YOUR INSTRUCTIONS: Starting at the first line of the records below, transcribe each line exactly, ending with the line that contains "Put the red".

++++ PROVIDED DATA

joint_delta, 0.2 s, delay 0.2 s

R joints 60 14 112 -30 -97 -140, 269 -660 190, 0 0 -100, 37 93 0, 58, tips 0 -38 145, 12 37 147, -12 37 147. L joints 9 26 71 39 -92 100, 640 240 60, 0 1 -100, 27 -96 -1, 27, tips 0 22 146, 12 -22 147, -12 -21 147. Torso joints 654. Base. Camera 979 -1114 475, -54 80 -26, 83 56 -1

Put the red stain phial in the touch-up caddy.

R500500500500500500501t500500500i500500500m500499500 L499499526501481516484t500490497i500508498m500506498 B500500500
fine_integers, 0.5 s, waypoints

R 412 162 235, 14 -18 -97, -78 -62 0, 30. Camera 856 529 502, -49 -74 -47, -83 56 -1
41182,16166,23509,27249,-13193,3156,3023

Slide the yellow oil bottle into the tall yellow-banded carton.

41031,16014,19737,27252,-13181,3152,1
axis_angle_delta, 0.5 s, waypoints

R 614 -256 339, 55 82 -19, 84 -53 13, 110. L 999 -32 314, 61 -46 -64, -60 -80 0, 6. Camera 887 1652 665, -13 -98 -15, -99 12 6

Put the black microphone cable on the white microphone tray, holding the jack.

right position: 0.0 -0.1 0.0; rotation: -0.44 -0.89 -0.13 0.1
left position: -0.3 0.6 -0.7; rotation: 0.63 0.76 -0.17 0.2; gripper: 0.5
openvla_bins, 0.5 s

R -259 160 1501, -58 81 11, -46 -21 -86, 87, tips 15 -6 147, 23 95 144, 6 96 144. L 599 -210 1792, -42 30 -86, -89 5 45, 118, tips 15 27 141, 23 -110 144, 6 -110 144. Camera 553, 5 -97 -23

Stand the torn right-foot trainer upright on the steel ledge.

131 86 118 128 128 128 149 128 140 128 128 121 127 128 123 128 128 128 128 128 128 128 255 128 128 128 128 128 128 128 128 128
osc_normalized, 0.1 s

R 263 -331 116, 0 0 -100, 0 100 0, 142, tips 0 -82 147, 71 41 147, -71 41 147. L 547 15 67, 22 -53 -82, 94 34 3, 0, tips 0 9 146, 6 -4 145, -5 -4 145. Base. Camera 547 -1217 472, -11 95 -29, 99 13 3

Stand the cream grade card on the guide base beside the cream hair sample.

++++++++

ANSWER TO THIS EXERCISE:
joint_delta, 0.2 s, delay 0.2 s

R joints 60 14 112 -30 -97 -140, 269 -660 190, 0 0 -100, 37 93 0, 58, tips 0 -38 145, 12 37 147, -12 37 147. L joints 9 26 71 39 -92 100, 640 240 60, 0 1 -100, 27 -96 -1, 27, tips 0 22 146, 12 -22 147, -12 -21 147. Torso joints 654. Base. Camera 979 -1114 475, -54 80 -26, 83 56 -1

Put the red stain phial in the touch-up caddy.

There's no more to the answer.